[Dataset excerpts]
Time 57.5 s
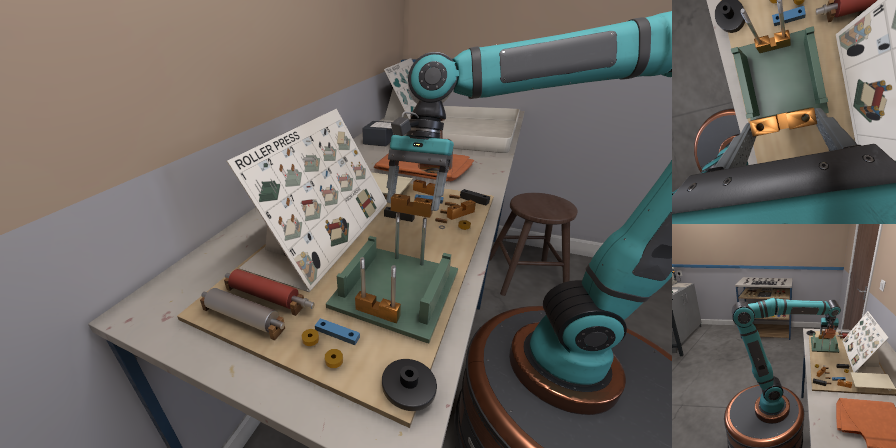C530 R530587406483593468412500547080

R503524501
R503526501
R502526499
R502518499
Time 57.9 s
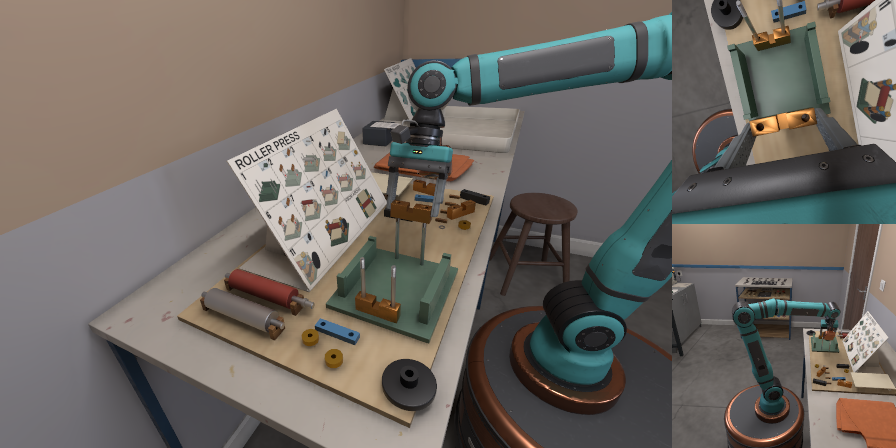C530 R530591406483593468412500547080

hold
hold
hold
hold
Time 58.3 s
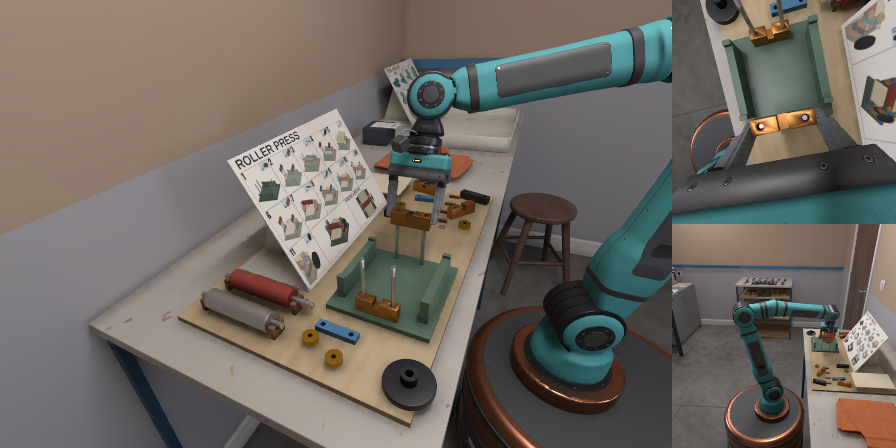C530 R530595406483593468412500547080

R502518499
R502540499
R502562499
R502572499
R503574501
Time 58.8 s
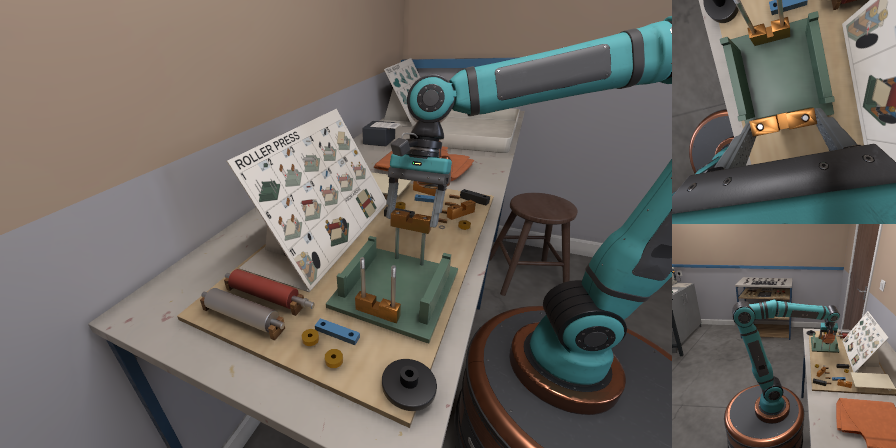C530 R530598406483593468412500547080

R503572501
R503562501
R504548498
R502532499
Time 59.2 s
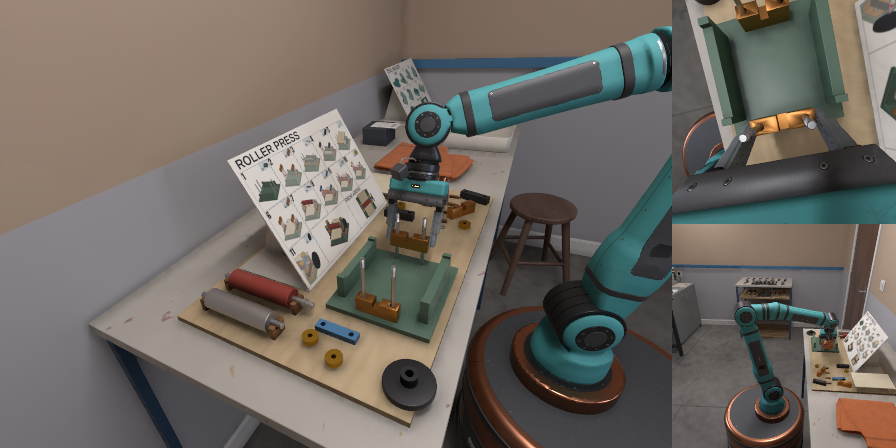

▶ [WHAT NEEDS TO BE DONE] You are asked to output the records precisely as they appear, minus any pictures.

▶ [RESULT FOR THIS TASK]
Time 57.5 s
C530 R530587406483593468412500547080

R503524501
R503526501
R502526499
R502518499
Time 57.9 s
C530 R530591406483593468412500547080

hold
hold
hold
hold
Time 58.3 s
C530 R530595406483593468412500547080

R502518499
R502540499
R502562499
R502572499
R503574501
Time 58.8 s
C530 R530598406483593468412500547080

R503572501
R503562501
R504548498
R502532499
Time 59.2 s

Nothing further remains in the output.